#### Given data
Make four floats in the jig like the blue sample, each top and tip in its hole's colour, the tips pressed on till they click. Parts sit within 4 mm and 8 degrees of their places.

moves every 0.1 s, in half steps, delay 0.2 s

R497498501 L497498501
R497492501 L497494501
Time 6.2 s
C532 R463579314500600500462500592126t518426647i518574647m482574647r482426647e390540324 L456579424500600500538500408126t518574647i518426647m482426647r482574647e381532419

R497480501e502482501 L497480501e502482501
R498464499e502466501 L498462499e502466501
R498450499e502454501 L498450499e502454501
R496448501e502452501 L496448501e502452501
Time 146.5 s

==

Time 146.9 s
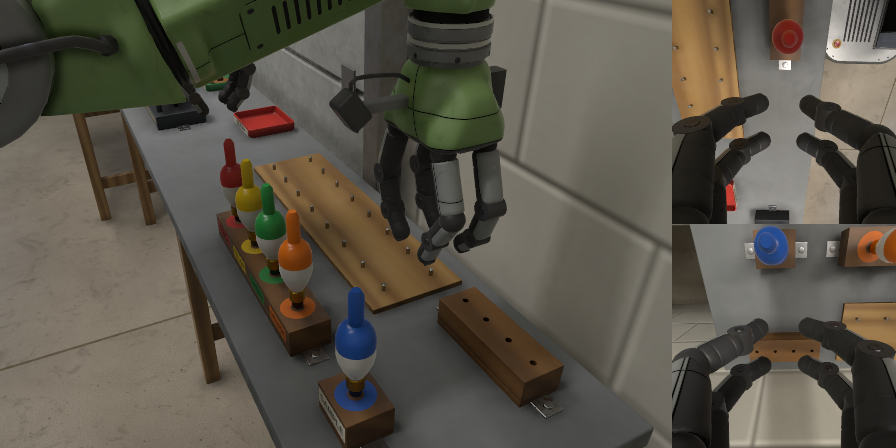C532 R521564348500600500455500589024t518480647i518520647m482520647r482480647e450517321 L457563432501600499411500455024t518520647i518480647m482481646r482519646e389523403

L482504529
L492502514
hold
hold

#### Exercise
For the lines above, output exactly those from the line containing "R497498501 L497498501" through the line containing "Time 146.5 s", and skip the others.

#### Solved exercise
R497498501 L497498501
R497492501 L497494501
Time 6.2 s
C532 R463579314500600500462500592126t518426647i518574647m482574647r482426647e390540324 L456579424500600500538500408126t518574647i518426647m482426647r482574647e381532419

R497480501e502482501 L497480501e502482501
R498464499e502466501 L498462499e502466501
R498450499e502454501 L498450499e502454501
R496448501e502452501 L496448501e502452501
Time 146.5 s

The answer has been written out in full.